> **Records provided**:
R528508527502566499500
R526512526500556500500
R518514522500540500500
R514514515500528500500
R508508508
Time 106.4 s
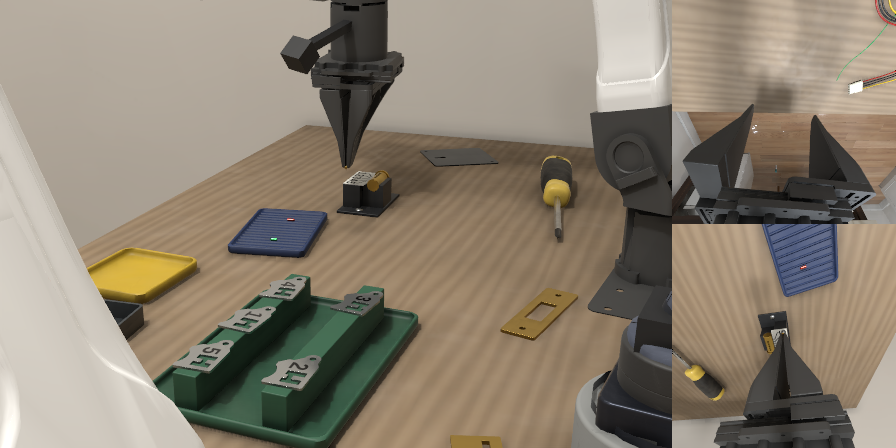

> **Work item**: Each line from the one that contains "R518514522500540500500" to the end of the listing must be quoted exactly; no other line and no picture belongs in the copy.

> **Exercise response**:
R518514522500540500500
R514514515500528500500
R508508508
Time 106.4 s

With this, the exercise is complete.